First, disconnect from the internet. Pull the ethernet cable or turn off Wi-Fi. This stops any active malware from phoning home, downloading more payloads, or exfiltrating data. It also prevents reinfection during cleanup. This step is non-negotiable and it's the one most people skip.
Reboot into Safe Mode with Networking. On Windows 11: Settings → System → Recovery → Advanced startup → Restart now → Troubleshoot → Advanced options → Startup Settings → Restart → press 5. Most modern malware doesn't load its persistence mechanisms in Safe Mode, which makes it much easier to remove.
Run Windows Defender Offline Scan. Open Windows Security → Virus & threat protection → Scan options → Microsoft Defender Offline scan. This reboots into a minimal environment before Windows loads, so rootkits and active processes can't hide from it. It takes about 15 minutes and is genuinely one of the most effective free scanners available.
Now run Malwarebytes Free.
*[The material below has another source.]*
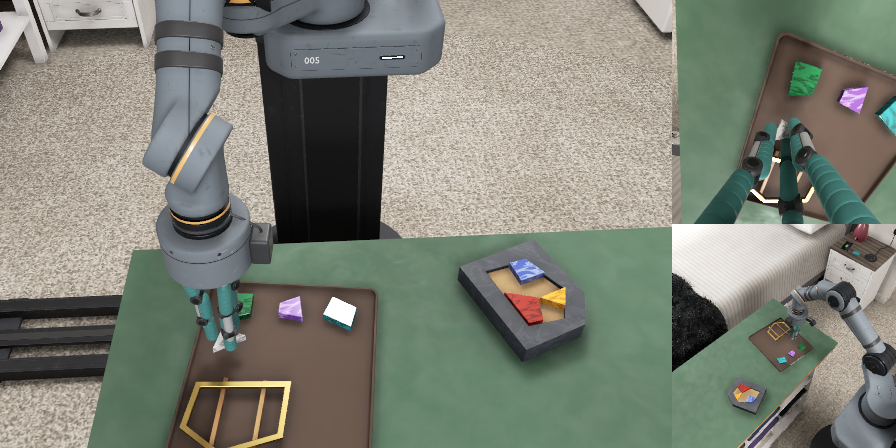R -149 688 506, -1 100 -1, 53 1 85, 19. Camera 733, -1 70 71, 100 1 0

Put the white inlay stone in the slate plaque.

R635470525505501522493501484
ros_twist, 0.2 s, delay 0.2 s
Download it from malwarebytes.com directly — not from a third-party site, those are often poisoned. Run a full threat scan. Malwarebytes is particularly good at catching PUPs (potentially unwanted programs), adware, and the junk that bundled installers leave behind. Quarantine everything it finds and reboot.
For browser hijackers specifically, reset your browser. In Chrome: Settings → Reset settings → Restore settings to their original defaults. Edge and Firefox have similar options. This clears out malicious extensions, modified search providers, and injected startup tabs. Then go into extensions and uninstall anything you don't recognize.
Change your passwords from a different, known-clean device. Start with email, banking, and anywhere you have payment info saved. If you reused passwords anywhere, assume those accounts are also compromised. A password manager — Bitwarden is free — prevents this problem from ever happening again.
If the machine is still behaving oddly after all of that, it's time to nuke and pave. Back up your documents to an external drive (not your files — the drive itself may be compromised; use a fresh OS to scan those files before opening them), then do a full Windows reset with the 'Remove everything' option. It's a hassle, but it's the only way to be truly sure.